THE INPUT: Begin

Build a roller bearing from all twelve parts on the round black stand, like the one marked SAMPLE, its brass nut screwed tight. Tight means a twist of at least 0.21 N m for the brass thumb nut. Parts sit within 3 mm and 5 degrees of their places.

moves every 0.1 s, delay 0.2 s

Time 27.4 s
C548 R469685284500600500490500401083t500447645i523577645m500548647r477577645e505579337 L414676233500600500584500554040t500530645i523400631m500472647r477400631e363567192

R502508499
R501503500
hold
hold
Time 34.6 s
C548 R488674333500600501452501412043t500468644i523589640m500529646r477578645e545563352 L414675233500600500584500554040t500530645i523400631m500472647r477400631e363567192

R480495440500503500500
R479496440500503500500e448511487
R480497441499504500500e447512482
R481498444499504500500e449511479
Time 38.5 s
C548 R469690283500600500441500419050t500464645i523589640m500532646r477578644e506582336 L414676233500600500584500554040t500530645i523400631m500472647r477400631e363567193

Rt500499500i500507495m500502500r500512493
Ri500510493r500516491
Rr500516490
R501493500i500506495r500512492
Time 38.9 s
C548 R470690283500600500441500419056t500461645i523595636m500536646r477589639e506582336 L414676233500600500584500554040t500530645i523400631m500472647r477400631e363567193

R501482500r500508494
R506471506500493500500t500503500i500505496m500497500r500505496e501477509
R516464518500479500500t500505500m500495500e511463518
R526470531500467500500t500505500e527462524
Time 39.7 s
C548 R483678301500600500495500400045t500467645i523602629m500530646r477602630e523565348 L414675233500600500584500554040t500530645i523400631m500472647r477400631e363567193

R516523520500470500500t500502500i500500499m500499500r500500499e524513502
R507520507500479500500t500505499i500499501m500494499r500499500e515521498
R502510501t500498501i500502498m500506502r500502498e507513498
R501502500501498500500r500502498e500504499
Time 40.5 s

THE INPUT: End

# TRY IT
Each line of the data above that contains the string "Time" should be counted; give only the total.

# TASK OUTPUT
6